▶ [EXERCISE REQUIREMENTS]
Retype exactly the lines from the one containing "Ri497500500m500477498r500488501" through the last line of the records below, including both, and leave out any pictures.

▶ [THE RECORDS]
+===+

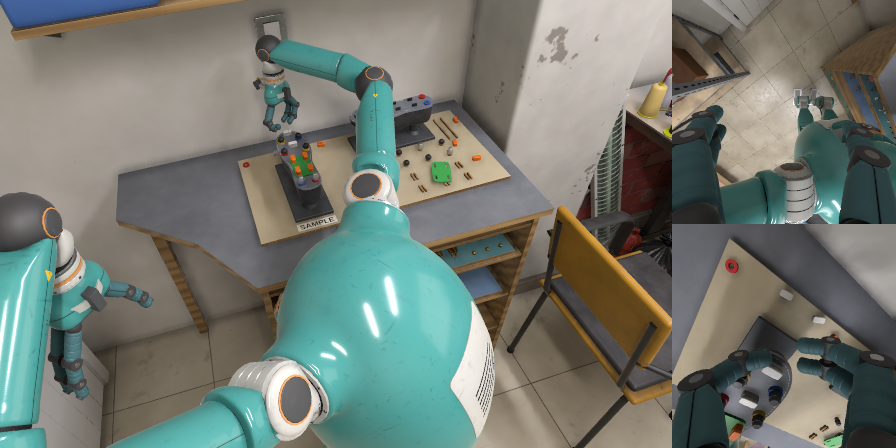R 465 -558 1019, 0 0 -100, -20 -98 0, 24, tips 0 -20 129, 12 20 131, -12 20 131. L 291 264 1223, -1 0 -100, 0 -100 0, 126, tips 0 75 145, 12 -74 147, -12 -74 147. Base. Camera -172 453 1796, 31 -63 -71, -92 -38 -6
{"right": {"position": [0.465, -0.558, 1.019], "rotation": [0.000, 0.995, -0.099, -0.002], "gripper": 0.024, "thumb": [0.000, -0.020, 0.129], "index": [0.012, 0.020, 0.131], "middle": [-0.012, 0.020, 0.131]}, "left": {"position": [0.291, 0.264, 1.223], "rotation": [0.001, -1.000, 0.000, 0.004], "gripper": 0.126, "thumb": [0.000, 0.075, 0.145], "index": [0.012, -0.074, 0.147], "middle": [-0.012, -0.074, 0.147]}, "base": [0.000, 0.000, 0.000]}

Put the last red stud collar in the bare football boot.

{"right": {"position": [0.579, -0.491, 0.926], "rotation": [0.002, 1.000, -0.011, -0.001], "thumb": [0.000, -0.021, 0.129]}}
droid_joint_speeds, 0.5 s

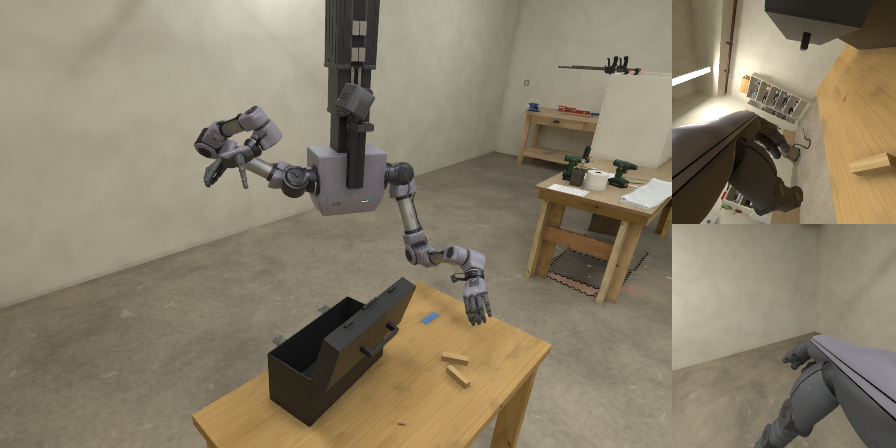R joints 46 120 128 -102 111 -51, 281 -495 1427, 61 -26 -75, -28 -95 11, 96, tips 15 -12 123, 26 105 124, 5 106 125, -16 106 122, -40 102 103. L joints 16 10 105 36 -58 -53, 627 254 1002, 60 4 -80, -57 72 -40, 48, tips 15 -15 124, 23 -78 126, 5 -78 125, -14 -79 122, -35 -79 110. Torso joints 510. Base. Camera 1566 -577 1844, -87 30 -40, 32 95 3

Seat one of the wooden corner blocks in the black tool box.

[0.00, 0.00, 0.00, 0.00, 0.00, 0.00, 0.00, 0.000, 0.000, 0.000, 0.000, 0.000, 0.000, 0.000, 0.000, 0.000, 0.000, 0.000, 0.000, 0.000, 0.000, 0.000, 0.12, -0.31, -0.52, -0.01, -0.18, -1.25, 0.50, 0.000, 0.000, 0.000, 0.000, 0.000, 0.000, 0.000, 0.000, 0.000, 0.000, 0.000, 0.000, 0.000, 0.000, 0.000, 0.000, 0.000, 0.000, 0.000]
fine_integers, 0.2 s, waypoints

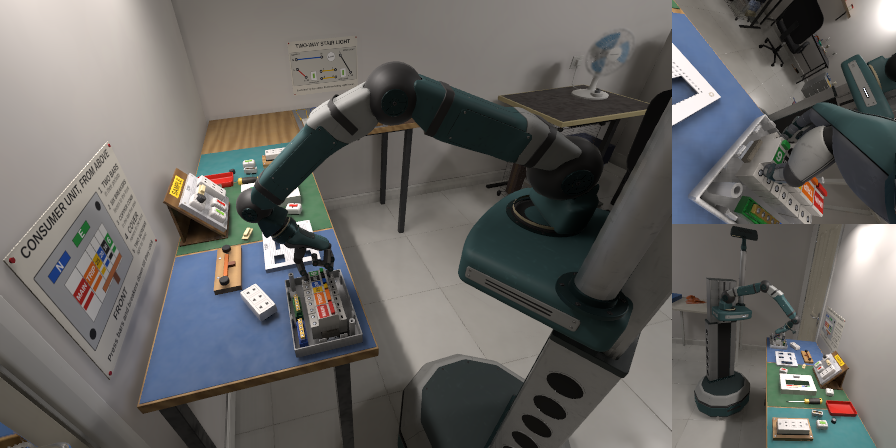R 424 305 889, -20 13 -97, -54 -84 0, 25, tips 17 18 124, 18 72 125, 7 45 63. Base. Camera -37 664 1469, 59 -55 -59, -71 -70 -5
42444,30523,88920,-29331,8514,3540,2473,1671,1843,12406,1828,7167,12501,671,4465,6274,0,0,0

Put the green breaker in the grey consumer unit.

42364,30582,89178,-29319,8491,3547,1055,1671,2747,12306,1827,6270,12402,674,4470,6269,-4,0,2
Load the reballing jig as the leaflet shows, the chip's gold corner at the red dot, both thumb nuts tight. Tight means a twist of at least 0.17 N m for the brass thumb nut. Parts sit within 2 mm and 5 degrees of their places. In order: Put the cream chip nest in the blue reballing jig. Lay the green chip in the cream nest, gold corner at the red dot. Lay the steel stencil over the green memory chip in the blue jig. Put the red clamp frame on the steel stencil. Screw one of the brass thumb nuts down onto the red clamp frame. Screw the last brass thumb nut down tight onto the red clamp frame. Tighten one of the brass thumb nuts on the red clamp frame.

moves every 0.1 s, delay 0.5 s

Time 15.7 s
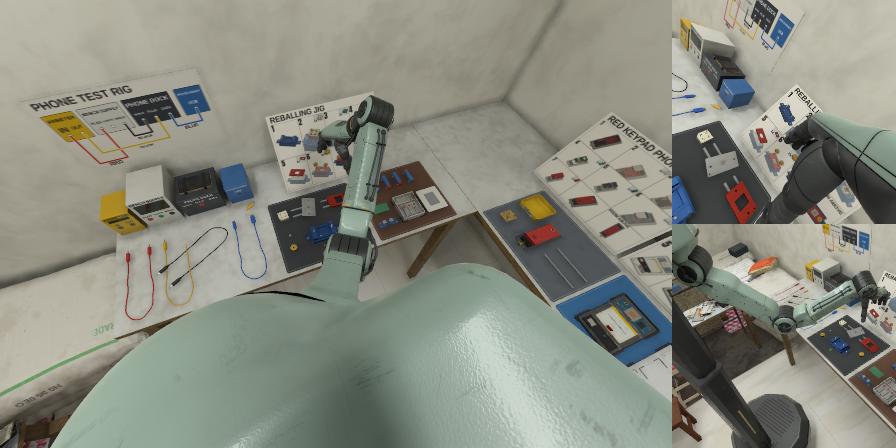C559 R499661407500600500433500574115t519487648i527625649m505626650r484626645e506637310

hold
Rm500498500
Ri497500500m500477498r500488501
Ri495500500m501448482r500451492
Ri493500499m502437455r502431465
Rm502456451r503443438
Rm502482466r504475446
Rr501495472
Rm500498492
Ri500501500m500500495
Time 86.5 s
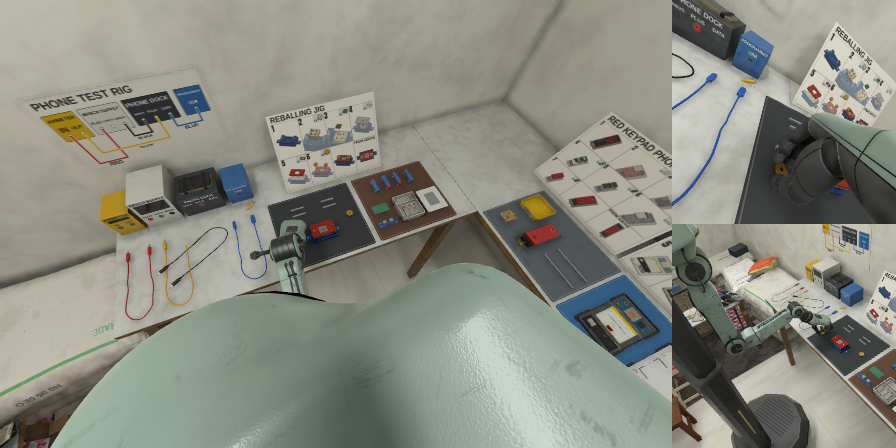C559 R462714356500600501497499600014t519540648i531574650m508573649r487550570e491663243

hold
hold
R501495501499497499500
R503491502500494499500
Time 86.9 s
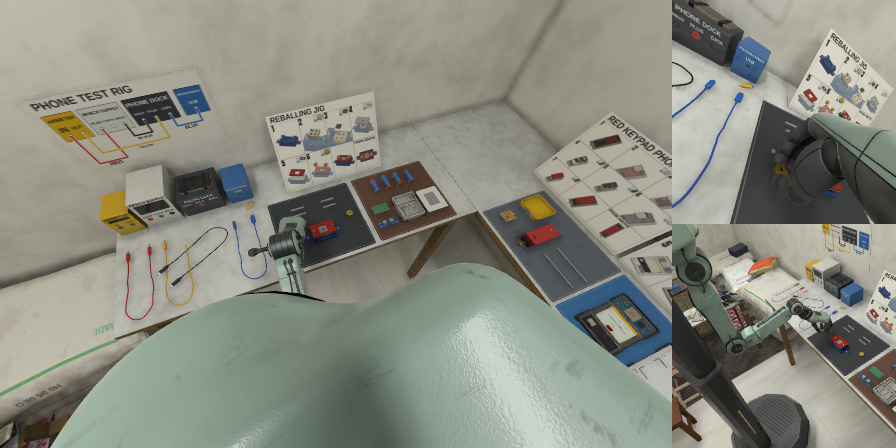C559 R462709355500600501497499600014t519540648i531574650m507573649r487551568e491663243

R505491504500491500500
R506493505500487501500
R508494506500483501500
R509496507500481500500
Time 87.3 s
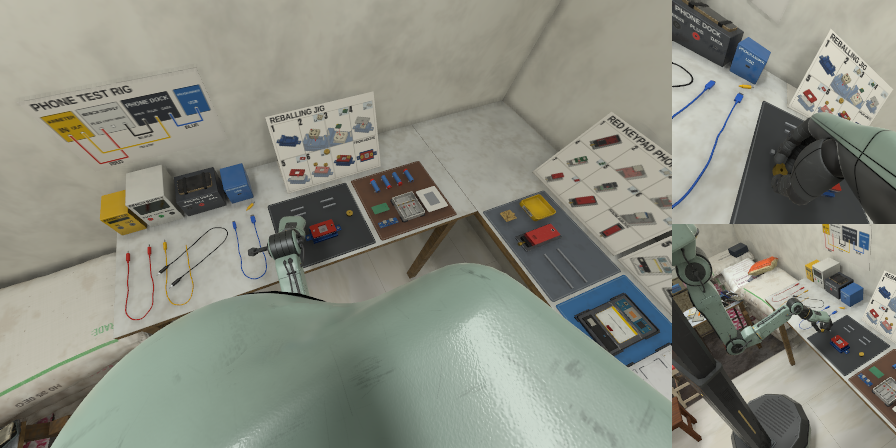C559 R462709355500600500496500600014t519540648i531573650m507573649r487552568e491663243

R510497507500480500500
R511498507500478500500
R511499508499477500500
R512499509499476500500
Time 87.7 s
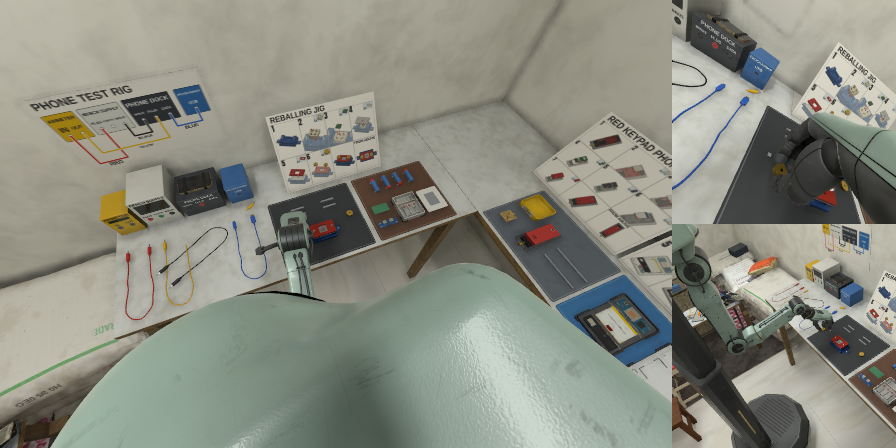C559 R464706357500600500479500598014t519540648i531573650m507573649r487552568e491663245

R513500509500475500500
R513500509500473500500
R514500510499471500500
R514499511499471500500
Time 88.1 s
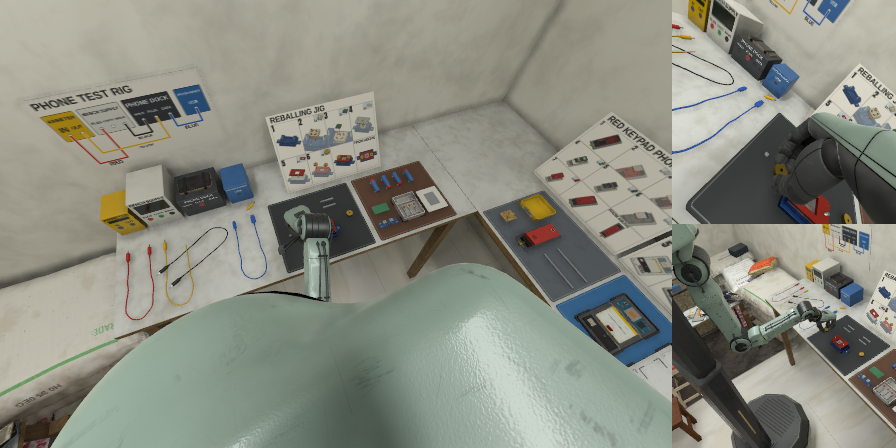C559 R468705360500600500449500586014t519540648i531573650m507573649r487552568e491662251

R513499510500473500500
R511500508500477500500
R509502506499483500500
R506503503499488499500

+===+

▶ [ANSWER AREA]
Ri497500500m500477498r500488501
Ri495500500m501448482r500451492
Ri493500499m502437455r502431465
Rm502456451r503443438
Rm502482466r504475446
Rr501495472
Rm500498492
Ri500501500m500500495
Time 86.5 s
C559 R462714356500600501497499600014t519540648i531574650m508573649r487550570e491663243

hold
hold
R501495501499497499500
R503491502500494499500
Time 86.9 s
C559 R462709355500600501497499600014t519540648i531574650m507573649r487551568e491663243

R505491504500491500500
R506493505500487501500
R508494506500483501500
R509496507500481500500
Time 87.3 s
C559 R462709355500600500496500600014t519540648i531573650m507573649r487552568e491663243

R510497507500480500500
R511498507500478500500
R511499508499477500500
R512499509499476500500
Time 87.7 s
C559 R464706357500600500479500598014t519540648i531573650m507573649r487552568e491663245

R513500509500475500500
R513500509500473500500
R514500510499471500500
R514499511499471500500
Time 88.1 s
C559 R468705360500600500449500586014t519540648i531573650m507573649r487552568e491662251

R513499510500473500500
R511500508500477500500
R509502506499483500500
R506503503499488499500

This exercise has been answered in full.